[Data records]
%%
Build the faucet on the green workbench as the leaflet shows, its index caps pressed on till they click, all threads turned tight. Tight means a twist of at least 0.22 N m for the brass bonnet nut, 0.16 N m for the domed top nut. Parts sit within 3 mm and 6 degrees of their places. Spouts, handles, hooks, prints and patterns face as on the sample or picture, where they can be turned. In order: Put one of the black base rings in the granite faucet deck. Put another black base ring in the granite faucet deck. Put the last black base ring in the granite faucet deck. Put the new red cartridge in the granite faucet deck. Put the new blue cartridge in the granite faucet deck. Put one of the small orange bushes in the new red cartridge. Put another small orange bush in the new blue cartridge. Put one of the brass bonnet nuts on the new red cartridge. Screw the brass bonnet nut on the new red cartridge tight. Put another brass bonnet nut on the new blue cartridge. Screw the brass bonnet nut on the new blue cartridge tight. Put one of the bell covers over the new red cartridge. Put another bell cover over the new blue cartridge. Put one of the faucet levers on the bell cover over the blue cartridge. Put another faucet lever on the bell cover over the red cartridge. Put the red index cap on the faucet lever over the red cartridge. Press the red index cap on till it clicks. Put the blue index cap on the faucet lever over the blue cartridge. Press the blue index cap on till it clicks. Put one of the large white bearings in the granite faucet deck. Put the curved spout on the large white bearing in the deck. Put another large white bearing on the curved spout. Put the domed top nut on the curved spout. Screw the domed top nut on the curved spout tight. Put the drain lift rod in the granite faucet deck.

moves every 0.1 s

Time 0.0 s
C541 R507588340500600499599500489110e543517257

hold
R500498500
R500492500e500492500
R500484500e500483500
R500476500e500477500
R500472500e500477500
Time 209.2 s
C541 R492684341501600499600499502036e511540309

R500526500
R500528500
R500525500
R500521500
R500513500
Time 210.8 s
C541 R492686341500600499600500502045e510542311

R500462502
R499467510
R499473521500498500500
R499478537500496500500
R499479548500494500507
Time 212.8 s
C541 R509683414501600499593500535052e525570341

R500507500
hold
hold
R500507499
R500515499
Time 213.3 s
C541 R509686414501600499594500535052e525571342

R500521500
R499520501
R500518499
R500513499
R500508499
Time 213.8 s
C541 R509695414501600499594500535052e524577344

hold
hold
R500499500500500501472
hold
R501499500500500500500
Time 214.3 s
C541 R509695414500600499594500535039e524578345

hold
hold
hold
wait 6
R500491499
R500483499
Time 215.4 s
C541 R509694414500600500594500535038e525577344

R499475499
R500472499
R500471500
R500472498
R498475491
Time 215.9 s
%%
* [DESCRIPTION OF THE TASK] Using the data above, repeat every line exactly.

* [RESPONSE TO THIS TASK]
Build the faucet on the green workbench as the leaflet shows, its index caps pressed on till they click, all threads turned tight. Tight means a twist of at least 0.22 N m for the brass bonnet nut, 0.16 N m for the domed top nut. Parts sit within 3 mm and 6 degrees of their places. Spouts, handles, hooks, prints and patterns face as on the sample or picture, where they can be turned. In order: Put one of the black base rings in the granite faucet deck. Put another black base ring in the granite faucet deck. Put the last black base ring in the granite faucet deck. Put the new red cartridge in the granite faucet deck. Put the new blue cartridge in the granite faucet deck. Put one of the small orange bushes in the new red cartridge. Put another small orange bush in the new blue cartridge. Put one of the brass bonnet nuts on the new red cartridge. Screw the brass bonnet nut on the new red cartridge tight. Put another brass bonnet nut on the new blue cartridge. Screw the brass bonnet nut on the new blue cartridge tight. Put one of the bell covers over the new red cartridge. Put another bell cover over the new blue cartridge. Put one of the faucet levers on the bell cover over the blue cartridge. Put another faucet lever on the bell cover over the red cartridge. Put the red index cap on the faucet lever over the red cartridge. Press the red index cap on till it clicks. Put the blue index cap on the faucet lever over the blue cartridge. Press the blue index cap on till it clicks. Put one of the large white bearings in the granite faucet deck. Put the curved spout on the large white bearing in the deck. Put another large white bearing on the curved spout. Put the domed top nut on the curved spout. Screw the domed top nut on the curved spout tight. Put the drain lift rod in the granite faucet deck.

moves every 0.1 s

Time 0.0 s
C541 R507588340500600499599500489110e543517257

hold
R500498500
R500492500e500492500
R500484500e500483500
R500476500e500477500
R500472500e500477500
Time 209.2 s
C541 R492684341501600499600499502036e511540309

R500526500
R500528500
R500525500
R500521500
R500513500
Time 210.8 s
C541 R492686341500600499600500502045e510542311

R500462502
R499467510
R499473521500498500500
R499478537500496500500
R499479548500494500507
Time 212.8 s
C541 R509683414501600499593500535052e525570341

R500507500
hold
hold
R500507499
R500515499
Time 213.3 s
C541 R509686414501600499594500535052e525571342

R500521500
R499520501
R500518499
R500513499
R500508499
Time 213.8 s
C541 R509695414501600499594500535052e524577344

hold
hold
R500499500500500501472
hold
R501499500500500500500
Time 214.3 s
C541 R509695414500600499594500535039e524578345

hold
hold
hold
wait 6
R500491499
R500483499
Time 215.4 s
C541 R509694414500600500594500535038e525577344

R499475499
R500472499
R500471500
R500472498
R498475491
Time 215.9 s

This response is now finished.